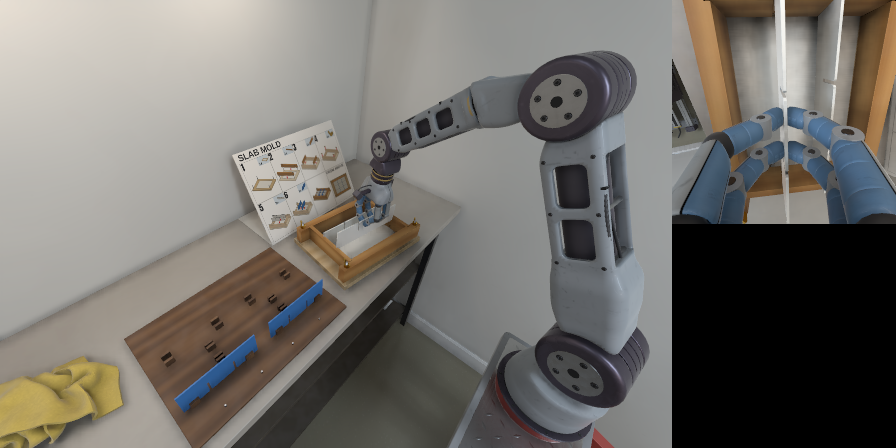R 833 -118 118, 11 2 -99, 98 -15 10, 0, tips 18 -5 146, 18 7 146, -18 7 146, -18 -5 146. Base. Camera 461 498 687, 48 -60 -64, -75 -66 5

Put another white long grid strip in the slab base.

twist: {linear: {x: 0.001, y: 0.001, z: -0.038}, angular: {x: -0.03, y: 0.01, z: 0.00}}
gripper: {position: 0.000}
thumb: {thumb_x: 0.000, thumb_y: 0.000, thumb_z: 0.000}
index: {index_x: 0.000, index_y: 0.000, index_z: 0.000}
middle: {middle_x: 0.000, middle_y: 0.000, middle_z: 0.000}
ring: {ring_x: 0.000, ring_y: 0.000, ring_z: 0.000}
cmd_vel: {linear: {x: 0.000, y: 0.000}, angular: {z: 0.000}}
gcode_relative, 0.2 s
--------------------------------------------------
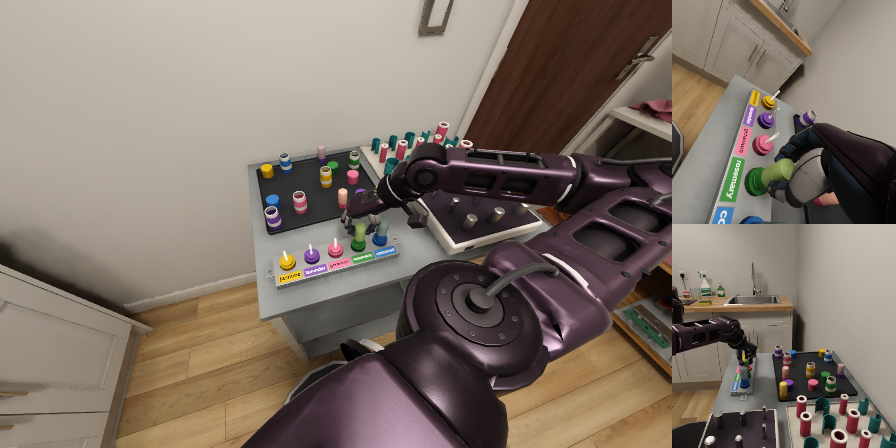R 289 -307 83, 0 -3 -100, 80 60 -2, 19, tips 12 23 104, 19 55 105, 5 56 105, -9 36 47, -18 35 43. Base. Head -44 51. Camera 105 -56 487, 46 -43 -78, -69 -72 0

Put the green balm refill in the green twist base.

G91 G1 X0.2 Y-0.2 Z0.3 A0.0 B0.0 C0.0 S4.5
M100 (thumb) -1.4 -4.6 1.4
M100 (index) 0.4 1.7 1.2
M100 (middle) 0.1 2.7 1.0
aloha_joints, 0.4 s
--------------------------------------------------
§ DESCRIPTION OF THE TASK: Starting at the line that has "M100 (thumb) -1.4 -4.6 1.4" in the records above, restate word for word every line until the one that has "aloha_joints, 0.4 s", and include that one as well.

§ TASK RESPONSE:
M100 (thumb) -1.4 -4.6 1.4
M100 (index) 0.4 1.7 1.2
M100 (middle) 0.1 2.7 1.0
aloha_joints, 0.4 s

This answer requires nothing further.